Bedtime now…and for some reason I just accepted a sub assignment to do 1/2 day at a kindergarten tomorrow. Large groups of small children frighten me….what was I thinking?

cooties outbreak
I’m not sure what to say about today. I didn’t make it to guru Jeff’s class this morning – just couldn’t quite motivate myself out of bed in time. I did do the first 30 minutes of his DVD earlier this evening, which was a decent compromise I suppose. It did help to clear my mind somewhat of what I think might be PMS cooties. I hate when the PMS cooties infect my mind. I lose something of myself. I guess as wise men always say, this too shall pass.

pumpkin head

I’m am simply not going to do yoga tonight. I don’t feel like it and I don’t think it’ll make much of a difference either way. I feel I’ve already answered the question I set out to answer. I don’t feel like I have anything left to prove to myself or anyone else about how much discipline I do or don’t have. And I think I’ve hit somewhat of a wall with my self-designed yoga practices. I’m looking forward to class with Jeff tormorrow…and to increasing the number of formal classes I take. Peace.

d

The Panopticon
I flopped into bed after coming home from the bar tonight, quite content to not do yoga. My mind was all justified. I didn’t feel like it and wasn’t gonna do it. I was the one who made up these rules anyway. Well…my disciplined body (see Foucault) wasn’t having any part of it.

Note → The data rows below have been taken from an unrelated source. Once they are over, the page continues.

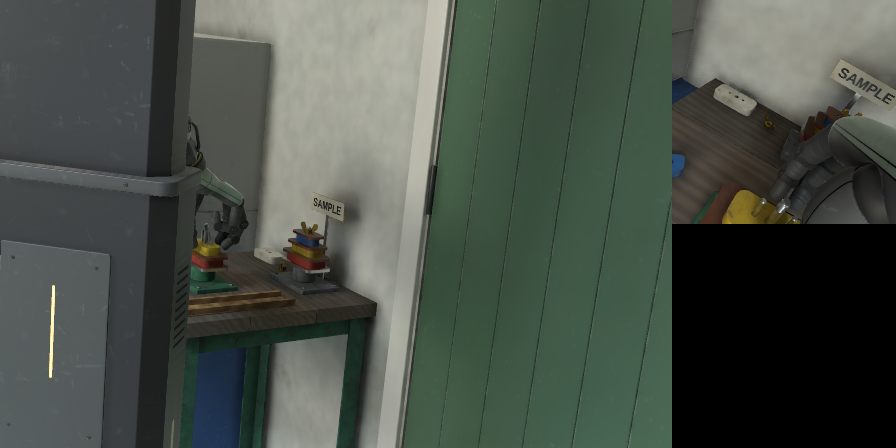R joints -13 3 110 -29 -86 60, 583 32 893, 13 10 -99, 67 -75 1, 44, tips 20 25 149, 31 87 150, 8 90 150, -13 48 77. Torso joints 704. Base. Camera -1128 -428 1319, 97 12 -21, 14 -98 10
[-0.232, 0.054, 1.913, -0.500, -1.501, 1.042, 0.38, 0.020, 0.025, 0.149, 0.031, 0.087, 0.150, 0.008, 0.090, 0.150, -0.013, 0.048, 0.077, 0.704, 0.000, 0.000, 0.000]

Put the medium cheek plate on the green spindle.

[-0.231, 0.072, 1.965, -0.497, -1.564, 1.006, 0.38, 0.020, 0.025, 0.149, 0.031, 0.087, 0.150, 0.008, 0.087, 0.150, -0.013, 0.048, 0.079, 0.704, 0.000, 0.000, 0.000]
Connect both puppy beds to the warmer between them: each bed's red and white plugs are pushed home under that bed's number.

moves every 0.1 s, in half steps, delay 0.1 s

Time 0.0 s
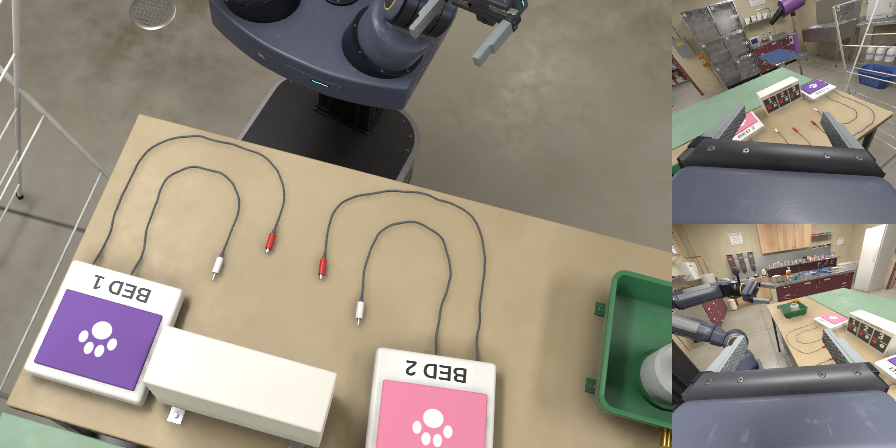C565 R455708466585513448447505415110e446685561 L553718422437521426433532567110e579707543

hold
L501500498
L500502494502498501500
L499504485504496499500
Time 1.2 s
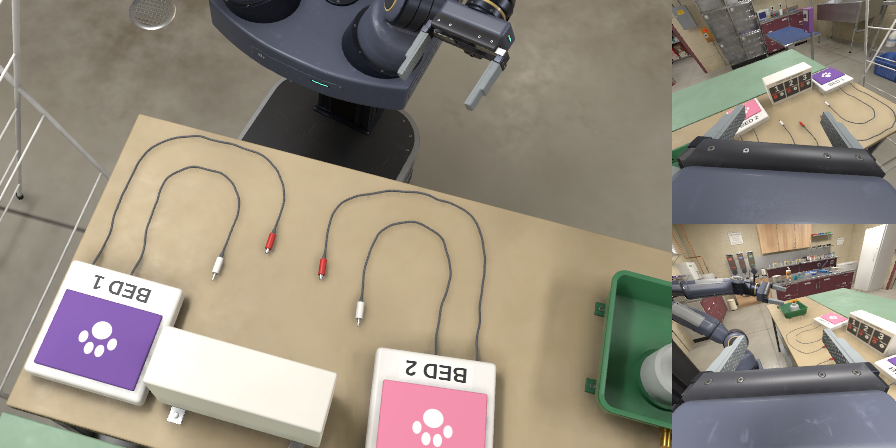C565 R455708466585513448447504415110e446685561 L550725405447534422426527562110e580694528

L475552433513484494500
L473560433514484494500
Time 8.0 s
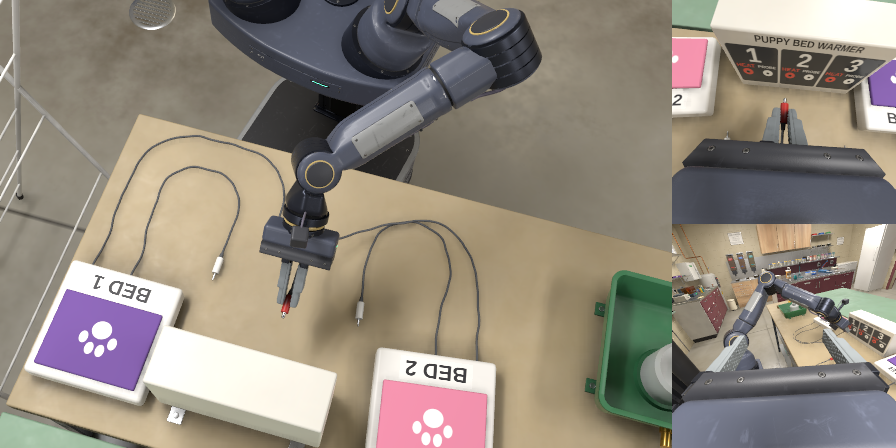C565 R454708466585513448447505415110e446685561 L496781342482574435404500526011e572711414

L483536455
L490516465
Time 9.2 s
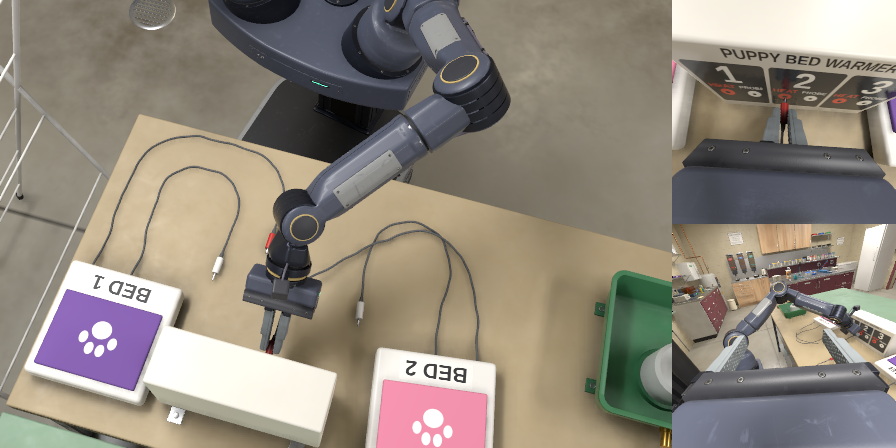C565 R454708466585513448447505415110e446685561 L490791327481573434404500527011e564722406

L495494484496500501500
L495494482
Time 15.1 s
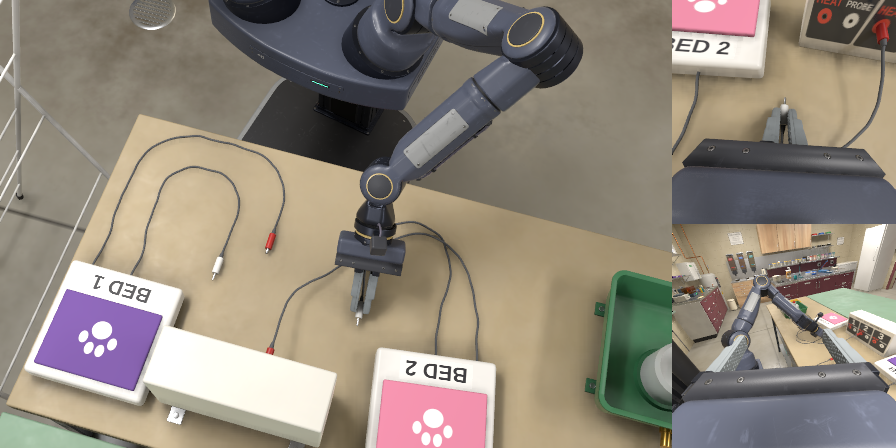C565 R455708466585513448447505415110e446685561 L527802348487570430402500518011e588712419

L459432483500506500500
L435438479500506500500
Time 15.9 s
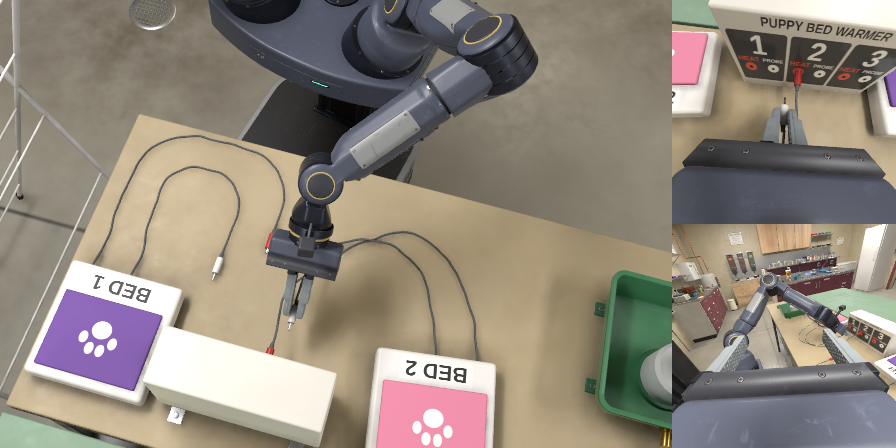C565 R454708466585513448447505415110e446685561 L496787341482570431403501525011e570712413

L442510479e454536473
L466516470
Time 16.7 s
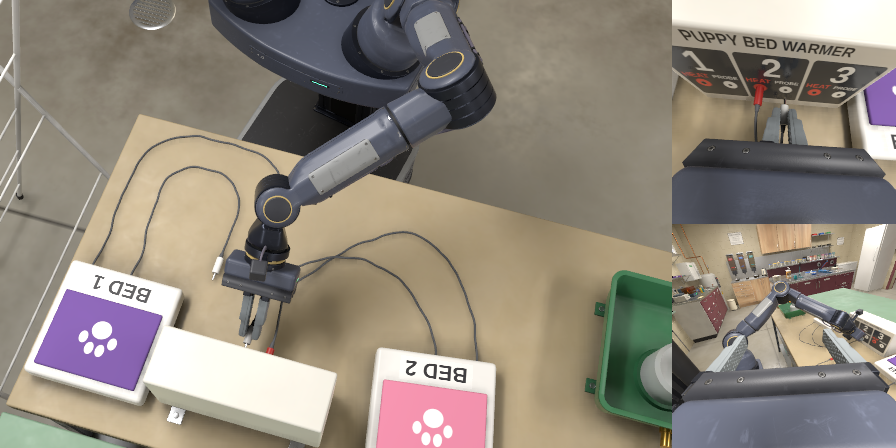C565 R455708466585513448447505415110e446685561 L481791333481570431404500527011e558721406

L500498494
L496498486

I woke up about 30 minutes ago and my mind was still saying no, you don’t have to, but then I(my body?) started to imagine my body doing downward dog and pigeon pose. At least 5 minutes was the subconscious(?) message. So I got up and did about 8 minutes of yoga in the wee hours of the morning. I’m not so sure who’s in charge now or if it’s even a good thing.